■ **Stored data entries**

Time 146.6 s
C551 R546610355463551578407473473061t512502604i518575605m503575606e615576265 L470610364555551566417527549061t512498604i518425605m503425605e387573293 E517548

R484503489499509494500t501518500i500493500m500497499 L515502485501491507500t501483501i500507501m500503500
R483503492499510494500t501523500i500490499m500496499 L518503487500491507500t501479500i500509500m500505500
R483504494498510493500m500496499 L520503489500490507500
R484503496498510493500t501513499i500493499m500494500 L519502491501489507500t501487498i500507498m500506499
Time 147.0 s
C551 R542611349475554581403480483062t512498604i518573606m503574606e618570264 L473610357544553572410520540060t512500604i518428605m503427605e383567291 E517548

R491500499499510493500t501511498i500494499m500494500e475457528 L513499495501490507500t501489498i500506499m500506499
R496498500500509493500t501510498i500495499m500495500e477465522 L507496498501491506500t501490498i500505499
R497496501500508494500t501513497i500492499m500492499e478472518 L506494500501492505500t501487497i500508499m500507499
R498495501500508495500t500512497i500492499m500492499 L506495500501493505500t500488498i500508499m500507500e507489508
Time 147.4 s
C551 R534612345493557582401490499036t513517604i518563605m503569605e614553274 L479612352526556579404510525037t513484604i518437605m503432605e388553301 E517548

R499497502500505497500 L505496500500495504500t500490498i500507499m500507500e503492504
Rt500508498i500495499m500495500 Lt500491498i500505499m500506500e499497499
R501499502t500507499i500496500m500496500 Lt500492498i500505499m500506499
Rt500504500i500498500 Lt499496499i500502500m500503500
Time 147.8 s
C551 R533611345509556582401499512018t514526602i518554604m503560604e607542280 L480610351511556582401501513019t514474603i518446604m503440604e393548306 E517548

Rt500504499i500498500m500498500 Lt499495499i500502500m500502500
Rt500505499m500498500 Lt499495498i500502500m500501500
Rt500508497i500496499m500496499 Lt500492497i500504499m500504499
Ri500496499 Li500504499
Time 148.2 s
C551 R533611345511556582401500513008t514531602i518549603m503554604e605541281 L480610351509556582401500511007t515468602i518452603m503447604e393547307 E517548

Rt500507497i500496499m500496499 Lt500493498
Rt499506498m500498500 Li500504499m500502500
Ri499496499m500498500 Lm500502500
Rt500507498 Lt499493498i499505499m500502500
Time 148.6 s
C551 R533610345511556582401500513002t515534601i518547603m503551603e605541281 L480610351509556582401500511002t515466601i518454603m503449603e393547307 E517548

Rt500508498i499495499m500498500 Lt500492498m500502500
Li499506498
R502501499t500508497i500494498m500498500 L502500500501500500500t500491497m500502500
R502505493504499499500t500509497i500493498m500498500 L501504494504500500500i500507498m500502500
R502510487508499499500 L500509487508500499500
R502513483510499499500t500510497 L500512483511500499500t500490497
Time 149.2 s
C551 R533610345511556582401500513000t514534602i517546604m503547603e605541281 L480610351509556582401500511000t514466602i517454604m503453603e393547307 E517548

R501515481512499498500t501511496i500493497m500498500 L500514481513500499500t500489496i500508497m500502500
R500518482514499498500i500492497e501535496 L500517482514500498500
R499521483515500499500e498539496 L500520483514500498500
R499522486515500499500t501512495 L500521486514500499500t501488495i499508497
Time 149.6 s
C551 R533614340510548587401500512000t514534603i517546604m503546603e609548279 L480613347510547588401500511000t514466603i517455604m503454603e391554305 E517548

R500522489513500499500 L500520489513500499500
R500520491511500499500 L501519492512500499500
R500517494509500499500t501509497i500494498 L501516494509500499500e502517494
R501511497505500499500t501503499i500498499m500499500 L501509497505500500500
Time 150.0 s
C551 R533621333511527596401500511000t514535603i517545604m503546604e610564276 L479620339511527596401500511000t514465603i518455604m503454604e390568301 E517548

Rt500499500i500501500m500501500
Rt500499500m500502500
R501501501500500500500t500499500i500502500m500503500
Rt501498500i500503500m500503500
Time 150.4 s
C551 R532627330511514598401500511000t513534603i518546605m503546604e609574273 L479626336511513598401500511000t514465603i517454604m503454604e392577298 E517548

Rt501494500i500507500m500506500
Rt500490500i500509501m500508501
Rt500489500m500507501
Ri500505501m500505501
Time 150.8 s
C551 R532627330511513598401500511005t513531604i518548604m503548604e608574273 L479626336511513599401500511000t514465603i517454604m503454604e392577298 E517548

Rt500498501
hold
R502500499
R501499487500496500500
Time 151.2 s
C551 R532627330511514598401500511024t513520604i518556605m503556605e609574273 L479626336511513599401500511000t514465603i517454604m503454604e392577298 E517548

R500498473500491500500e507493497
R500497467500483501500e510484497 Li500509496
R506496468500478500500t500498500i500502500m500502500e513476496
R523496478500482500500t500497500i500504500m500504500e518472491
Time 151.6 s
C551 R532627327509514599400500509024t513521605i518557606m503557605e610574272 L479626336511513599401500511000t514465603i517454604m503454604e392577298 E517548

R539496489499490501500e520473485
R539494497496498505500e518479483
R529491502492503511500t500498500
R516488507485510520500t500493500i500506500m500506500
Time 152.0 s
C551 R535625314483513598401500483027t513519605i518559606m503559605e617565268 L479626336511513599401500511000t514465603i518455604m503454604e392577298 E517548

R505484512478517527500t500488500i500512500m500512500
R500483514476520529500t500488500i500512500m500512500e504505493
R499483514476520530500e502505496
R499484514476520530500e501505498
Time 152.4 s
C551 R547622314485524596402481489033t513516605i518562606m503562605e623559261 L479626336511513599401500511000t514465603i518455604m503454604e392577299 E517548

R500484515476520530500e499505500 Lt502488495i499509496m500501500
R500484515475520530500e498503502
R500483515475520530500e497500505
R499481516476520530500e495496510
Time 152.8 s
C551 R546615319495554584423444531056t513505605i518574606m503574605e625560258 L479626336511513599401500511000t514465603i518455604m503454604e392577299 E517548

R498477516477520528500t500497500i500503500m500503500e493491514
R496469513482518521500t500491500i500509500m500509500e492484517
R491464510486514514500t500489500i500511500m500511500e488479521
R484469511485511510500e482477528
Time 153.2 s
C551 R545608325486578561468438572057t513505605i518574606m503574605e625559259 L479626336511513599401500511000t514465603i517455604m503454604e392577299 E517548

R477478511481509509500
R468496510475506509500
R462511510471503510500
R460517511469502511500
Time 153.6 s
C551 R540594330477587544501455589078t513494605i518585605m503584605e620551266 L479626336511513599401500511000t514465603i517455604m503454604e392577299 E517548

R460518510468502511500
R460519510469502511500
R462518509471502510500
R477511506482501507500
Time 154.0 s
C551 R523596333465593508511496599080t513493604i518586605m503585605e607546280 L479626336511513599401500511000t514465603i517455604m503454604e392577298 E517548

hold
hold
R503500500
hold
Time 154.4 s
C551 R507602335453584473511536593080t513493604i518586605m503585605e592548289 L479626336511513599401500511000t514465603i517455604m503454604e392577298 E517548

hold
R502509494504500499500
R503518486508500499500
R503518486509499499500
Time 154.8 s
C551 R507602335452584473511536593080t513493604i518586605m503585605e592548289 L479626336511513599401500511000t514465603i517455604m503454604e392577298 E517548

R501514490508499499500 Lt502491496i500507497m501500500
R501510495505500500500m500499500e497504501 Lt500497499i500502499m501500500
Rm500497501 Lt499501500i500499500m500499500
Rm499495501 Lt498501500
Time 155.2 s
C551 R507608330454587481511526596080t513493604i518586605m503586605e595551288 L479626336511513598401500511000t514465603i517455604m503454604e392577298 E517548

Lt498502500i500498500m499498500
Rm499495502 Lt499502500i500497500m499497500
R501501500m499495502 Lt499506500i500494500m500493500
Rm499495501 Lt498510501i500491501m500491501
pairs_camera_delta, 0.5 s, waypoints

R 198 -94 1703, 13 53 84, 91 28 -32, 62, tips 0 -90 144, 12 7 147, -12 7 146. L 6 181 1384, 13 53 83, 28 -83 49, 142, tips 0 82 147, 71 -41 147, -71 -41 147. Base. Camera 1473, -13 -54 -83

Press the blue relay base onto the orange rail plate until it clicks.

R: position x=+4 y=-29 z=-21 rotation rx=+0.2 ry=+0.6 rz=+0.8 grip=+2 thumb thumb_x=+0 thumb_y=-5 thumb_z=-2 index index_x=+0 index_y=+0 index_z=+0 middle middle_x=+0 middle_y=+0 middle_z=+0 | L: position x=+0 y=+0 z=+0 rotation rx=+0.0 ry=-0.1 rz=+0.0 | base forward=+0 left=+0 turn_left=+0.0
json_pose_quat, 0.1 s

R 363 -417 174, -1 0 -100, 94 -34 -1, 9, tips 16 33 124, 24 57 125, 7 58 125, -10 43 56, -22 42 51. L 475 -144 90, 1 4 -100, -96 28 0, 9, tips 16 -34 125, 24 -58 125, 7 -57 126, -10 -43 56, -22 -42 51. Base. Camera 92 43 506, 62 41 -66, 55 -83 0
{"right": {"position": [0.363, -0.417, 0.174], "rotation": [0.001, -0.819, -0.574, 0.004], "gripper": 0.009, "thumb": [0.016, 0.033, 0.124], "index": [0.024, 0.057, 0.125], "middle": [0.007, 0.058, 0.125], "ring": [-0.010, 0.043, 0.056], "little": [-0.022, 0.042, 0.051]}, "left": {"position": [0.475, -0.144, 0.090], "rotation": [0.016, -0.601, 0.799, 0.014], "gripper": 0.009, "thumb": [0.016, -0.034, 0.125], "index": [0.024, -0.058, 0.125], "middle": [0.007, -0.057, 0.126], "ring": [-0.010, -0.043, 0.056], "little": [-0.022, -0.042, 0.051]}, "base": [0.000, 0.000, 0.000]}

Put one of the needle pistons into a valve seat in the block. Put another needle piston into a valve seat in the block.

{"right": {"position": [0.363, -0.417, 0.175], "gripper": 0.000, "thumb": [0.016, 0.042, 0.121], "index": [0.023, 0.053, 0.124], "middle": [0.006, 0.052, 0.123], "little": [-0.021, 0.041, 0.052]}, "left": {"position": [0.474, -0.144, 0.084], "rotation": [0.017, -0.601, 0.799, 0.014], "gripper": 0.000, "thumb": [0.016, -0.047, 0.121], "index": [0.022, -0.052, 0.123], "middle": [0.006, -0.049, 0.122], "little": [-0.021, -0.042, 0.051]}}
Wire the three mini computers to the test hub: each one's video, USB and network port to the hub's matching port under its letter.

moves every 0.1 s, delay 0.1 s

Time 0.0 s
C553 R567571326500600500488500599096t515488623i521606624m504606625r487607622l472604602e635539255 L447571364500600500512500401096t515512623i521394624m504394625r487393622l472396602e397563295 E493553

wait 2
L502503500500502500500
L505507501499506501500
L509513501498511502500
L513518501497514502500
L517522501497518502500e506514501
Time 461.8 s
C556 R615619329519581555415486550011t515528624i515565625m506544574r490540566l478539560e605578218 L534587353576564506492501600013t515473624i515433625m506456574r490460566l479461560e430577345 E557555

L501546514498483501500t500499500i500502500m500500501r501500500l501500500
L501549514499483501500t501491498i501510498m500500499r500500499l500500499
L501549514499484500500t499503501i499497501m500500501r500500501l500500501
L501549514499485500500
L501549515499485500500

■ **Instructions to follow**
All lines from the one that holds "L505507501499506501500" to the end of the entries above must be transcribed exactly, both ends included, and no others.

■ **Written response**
L505507501499506501500
L509513501498511502500
L513518501497514502500
L517522501497518502500e506514501
Time 461.8 s
C556 R615619329519581555415486550011t515528624i515565625m506544574r490540566l478539560e605578218 L534587353576564506492501600013t515473624i515433625m506456574r490460566l479461560e430577345 E557555

L501546514498483501500t500499500i500502500m500500501r501500500l501500500
L501549514499483501500t501491498i501510498m500500499r500500499l500500499
L501549514499484500500t499503501i499497501m500500501r500500501l500500501
L501549514499485500500
L501549515499485500500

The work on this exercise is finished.